Statistics question about a rare event, and the expected distribution of sightings among witnesses.

Okay, fine. It's about ghosts. I don't believe in ghosts, but someone I was talking to recently knew someone who had seen two ghosts, on two separate occasions, in two separate places.

This got me thinking about what the probability was that a person would have a chance to see two extremely rare, but completely unrelated events. Unfortunately, my stat knowledge isn't up to the task, so I am asking for some help.

So let's assume for a second that the anomalous events that people consider to be "ghosts" are real. Let's also assume that the events only occur in houses. Most houses never have the event occur in them, while a small percent of all houses have the event occur in them frequently.

Some numbers:

75.56 million housing units in the US. (real number)
4.09 persons per housing unit in the US. (real number)
12 hrs/day, average time spent at home per person. (guess)
1%, percentage of houses in which the events occurs. (guess)
1 per 10,000 hours, rate at which the event occurs. (guess)

What would be the expected distribution of sighting events among witnesses? Would most people have seen 0, while a very small percent would see 1, and an even small percent 2, or 3, or 4. Or would it be more like most people would see 0, but a small percentage of people would see 8 or 9?

What about the witnessing of 2 unrelated events in 2 different locations? Would the distribution be different? (this is the question I am really interested in, the previous question just helps me understand this one.)

I know it's a stupid question, but I am more interested in the stat than the other stuff, and a little frustrated that it is out of my depth, so if you could include a short explanation of how you got the answer, I would appreciate it.

(No, this is not homework. It's curiosity.)
posted by 517 to Science & Nature (9 answers total) 1 user marked this as a favorite
 
Best answer: What you need to compute the answer to your first question is
- the probability of each event
- the Poisson distribution, which will give you the probability of a certain number of discrete events occuring (k=0,1,...,n events), if you give it the probability of each individual event.

What you would do here is compute the probability of k=0,1,...n ghost sightings per hour. Each of those hours is independent from all the others, so you'd have a probability density of ghosts per hour.

Then you can multiply that probability density by (the human lifespan in hours)*(12/24) to get the expected number of ghosts in a lifetime.

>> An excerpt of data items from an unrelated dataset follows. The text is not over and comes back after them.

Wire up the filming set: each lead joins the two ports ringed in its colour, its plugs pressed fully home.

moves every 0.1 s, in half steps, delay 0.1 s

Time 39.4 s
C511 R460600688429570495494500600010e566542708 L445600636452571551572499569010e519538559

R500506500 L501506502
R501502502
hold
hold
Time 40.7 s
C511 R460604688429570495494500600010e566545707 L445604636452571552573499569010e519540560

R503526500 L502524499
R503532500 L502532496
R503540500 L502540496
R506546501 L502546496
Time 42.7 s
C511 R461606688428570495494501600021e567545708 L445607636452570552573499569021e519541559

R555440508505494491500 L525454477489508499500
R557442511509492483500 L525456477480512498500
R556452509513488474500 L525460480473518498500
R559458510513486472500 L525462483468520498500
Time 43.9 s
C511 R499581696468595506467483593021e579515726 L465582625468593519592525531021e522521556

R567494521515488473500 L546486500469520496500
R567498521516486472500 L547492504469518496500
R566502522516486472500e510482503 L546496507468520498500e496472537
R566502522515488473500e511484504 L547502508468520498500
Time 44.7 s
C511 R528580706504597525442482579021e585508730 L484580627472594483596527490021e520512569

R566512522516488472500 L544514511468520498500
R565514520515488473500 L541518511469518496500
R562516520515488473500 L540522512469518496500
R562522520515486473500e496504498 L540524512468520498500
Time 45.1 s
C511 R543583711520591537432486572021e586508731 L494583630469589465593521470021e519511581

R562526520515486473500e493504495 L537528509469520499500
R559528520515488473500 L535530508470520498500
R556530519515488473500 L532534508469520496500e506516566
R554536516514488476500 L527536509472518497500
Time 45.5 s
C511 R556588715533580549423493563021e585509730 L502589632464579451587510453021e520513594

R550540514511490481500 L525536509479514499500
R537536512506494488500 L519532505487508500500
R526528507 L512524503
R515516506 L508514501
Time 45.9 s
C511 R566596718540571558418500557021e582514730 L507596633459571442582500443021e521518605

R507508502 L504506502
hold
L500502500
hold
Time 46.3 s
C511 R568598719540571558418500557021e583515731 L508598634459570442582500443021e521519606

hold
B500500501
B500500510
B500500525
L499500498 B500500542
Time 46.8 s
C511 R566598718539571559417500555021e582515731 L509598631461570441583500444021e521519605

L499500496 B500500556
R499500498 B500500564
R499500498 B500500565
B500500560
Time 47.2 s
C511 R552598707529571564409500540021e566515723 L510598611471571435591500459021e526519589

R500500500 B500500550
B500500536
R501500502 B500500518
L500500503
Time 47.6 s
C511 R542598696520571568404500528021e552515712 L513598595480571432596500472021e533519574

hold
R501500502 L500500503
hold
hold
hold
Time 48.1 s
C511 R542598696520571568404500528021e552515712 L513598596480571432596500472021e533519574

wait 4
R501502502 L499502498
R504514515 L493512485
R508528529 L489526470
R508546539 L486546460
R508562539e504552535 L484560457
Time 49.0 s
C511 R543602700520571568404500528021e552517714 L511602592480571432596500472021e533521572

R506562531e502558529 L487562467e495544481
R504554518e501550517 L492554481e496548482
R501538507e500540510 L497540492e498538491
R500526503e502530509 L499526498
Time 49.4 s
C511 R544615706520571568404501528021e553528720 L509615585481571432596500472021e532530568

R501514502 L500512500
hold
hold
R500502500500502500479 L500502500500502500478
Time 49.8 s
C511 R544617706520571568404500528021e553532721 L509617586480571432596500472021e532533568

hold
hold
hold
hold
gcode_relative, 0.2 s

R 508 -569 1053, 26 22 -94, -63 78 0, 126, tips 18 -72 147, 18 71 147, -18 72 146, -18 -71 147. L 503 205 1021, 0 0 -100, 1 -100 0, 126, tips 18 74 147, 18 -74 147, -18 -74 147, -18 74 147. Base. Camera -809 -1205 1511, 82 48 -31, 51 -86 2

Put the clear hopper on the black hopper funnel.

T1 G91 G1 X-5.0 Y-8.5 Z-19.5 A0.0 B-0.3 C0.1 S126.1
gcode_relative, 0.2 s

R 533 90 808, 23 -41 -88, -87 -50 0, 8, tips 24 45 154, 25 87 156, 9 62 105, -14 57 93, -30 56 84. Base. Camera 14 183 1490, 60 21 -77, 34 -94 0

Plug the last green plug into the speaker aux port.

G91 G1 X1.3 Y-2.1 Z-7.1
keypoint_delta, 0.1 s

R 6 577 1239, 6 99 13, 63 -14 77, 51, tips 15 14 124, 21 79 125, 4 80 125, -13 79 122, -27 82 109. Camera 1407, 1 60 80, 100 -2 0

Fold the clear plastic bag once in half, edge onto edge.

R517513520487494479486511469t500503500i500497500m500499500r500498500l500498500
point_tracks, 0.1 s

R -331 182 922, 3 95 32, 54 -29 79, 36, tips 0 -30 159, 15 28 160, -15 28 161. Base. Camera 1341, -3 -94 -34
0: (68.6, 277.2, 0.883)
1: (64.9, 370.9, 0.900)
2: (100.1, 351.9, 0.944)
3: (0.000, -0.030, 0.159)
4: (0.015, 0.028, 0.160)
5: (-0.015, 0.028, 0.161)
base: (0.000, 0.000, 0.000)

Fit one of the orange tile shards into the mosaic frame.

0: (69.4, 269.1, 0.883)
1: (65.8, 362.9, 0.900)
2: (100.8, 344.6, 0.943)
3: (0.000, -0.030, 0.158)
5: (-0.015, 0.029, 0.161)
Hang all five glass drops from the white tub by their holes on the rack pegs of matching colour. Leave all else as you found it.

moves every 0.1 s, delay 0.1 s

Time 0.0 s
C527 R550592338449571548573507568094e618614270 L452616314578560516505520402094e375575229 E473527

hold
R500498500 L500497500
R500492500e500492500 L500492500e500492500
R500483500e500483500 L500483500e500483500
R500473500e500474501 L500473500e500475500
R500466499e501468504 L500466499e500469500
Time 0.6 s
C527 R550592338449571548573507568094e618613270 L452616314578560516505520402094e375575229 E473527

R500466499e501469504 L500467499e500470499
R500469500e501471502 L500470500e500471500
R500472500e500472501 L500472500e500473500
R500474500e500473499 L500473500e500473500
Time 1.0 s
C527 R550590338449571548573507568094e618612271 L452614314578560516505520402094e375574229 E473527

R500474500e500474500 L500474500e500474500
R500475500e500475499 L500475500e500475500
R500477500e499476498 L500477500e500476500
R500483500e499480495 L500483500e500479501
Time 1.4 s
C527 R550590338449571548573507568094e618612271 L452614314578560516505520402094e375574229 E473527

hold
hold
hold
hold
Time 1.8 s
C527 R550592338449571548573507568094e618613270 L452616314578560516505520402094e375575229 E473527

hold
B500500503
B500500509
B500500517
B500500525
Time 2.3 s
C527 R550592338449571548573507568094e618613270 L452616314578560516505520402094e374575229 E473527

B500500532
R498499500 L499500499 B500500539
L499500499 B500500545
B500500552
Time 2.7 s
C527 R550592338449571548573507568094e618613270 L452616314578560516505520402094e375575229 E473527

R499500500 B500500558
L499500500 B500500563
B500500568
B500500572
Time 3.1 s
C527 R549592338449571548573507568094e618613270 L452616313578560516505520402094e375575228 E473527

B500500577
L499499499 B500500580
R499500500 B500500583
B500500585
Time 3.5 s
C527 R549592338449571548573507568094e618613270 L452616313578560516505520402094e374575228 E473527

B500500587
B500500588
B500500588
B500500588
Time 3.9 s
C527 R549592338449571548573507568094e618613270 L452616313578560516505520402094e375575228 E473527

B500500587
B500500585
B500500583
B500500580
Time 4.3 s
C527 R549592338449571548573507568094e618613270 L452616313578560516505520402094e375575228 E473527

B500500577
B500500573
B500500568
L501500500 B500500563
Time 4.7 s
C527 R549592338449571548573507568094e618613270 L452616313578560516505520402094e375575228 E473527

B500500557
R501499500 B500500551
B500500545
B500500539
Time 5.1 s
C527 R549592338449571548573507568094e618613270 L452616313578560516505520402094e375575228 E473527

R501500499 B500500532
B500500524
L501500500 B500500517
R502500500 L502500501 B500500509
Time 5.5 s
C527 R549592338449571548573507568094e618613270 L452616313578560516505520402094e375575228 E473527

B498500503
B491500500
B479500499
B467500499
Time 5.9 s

The 1% of houses is confusing. If you mean that in 1% of houses, the probability is 1/10000 to see a ghost, and in 99% of houses, the probability is zero, then you can multiply your probability density computed above by the appropriate ratio to get the expectations of sightings in the USA. This is assuming that each person has one house which is either haunted or not.

If the 1% means that the probability is actually 1%*(1/10000) per house, then use this to compute the initial Poisson probability density, instead of applying it after.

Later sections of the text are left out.